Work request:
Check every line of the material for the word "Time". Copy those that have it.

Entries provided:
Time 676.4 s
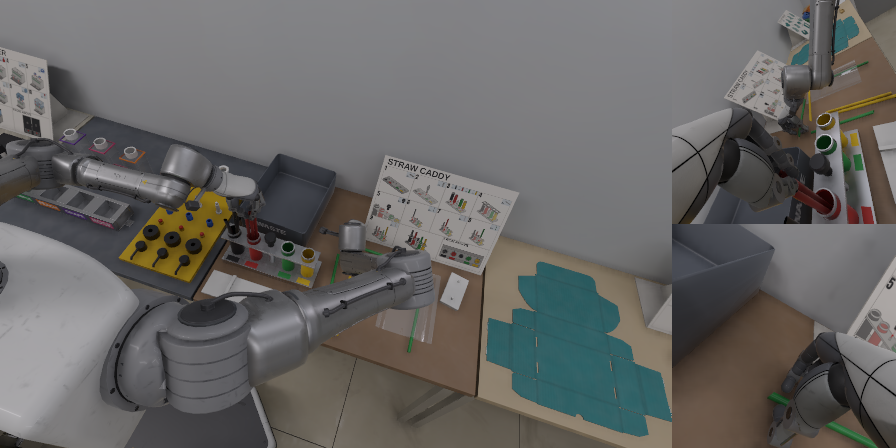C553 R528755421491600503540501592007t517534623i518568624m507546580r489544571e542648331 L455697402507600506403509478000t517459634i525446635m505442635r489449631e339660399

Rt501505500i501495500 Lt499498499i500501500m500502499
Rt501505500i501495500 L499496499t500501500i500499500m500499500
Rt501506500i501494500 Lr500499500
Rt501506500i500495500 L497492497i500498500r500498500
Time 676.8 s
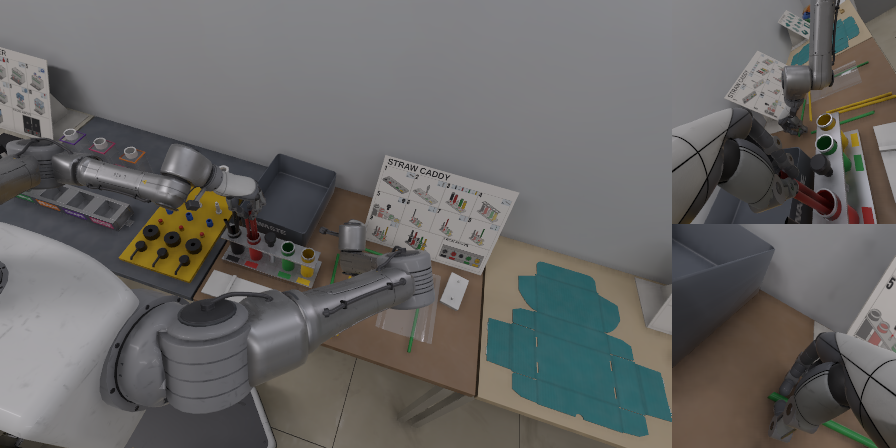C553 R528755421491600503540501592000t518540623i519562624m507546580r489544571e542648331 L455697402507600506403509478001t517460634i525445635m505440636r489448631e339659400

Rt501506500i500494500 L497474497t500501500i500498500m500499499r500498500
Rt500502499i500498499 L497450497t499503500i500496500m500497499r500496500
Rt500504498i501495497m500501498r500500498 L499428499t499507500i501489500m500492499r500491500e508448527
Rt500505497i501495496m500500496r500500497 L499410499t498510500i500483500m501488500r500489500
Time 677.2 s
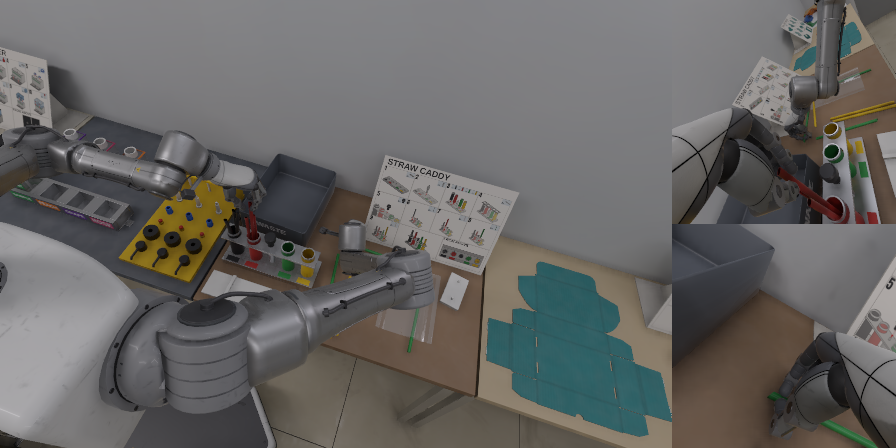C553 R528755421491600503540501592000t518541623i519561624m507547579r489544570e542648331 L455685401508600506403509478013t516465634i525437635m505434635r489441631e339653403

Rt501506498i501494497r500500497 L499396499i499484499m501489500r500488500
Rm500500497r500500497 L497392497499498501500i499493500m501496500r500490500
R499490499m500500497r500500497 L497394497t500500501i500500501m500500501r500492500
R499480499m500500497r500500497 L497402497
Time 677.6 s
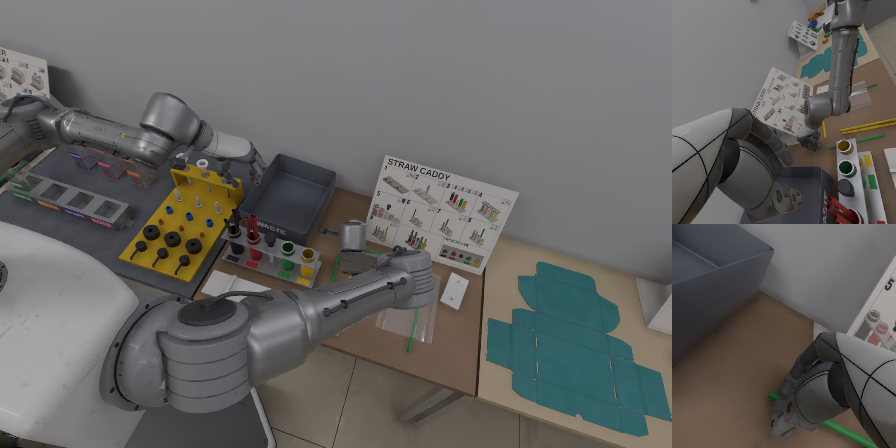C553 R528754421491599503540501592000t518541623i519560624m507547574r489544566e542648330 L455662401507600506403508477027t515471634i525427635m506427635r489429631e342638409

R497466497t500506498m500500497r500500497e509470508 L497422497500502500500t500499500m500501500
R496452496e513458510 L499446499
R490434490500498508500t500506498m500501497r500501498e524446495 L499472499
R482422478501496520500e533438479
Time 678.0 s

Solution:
Time 676.4 s
Time 676.8 s
Time 677.2 s
Time 677.6 s
Time 678.0 s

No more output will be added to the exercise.